You're the most evil person you know.
The devil is even a little scared of you!
See? I'm not all bad!
Jerry Garcia came up to me today, mad as a hatter. It seems that someone had stolen his old toilet. "Man, I left some fairly nasty stains in there,"said the former junk food afficianado, "and I don't want the world to see them." The toilet sold at auction to , an online casino, and was stolen from a driveway, along with three other toilets and a bidet. Apparently the Golden Palace needed a royal throne.
"Man, I hope they at least put a new seat on it," remarked Mr. Garcia.
The hairless apes now practice idolatry, worship of people who are famous, but not necessarily saints-I love it! When you pay $25,000 for William Shatner's kidney stones, that's $25,000 that's not going to Him. Therefore, you have placed William Shatner above Him, and He doesn't like that!
I rather like it myself! Celebrities are the most unholy people on the planet, and to place them above Him-so evil! So when you steal something that belonged to a drug addicted junk food glutton because you have placed him above God-my dreams would be made of this! Two of His Commandments broken means someone is coming here, and you can be assured that I will let Mr. Garcia use their intestines to string his guitar, give him some LSD, and let him solo for a few thousand years.

Sunday, April 02, 2006

One of my most favorite things that you hairless apes do to each other is think that one hairless ape is better than another, solely based on the color of their skin-I love it! And the mean things they do to each other because of surface differences are what keep me stocked with fresh souls to torment. He doesn't care about skin color, or whether you worship Moses, Jesus, Mohammed or L. Ron, the only thing he sees is the color of your heart-blecch.
So I do my best to stir the hate between the races. I use fear to keep the racists going, unfounded fear works the best, since it is the hardest to dissuade with logic. I even have my son, Richard stirring up the hatred by attacking all those brown skinned people in the Middle East, to keep the Americans scared of "Islamofascists". Of course, when Richard has succeeded in conquering the whole world, it will be mine-YOU WILL BOW DOWN BEFORE ME OR SUFFER IN PAIN!!! The funny part is the Christians who support my deliciously evil war because they think it leads to Jesus coming back-He's not! No, Mohammed will come down when the rapture begins and swoop all His people up to Heaven. So I have a laugh at all the Christians who think they are on the side of goodness when in fact they are the tools of my son-Richard Cheney!

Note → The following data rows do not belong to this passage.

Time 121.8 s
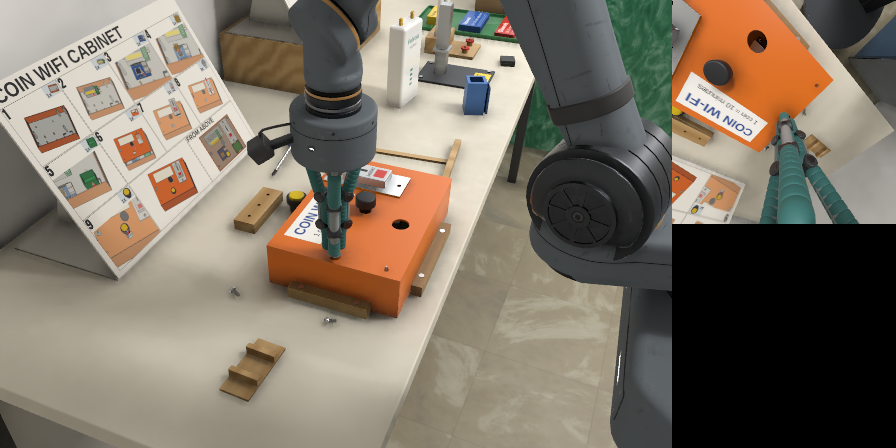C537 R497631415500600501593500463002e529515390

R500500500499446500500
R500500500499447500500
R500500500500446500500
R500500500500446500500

I see also where the racists in the United States don't want to let any more brown skinned Spanish speaking people in their country-good for them! Of course, they won't succeed because the wealthyn people have declared war on all the poor people in the United States. They sit in their Ivory towers while more and more people slip below the poverty level-I love it. Poor people are willing to sell their soul for anything, lottery winnings, pick-up trucks, and I am more than willing to oblige. All I ask is that they give up their soul to me in exchange- I get a bargain! Their life on the surface is temporary-I offer eternal torment!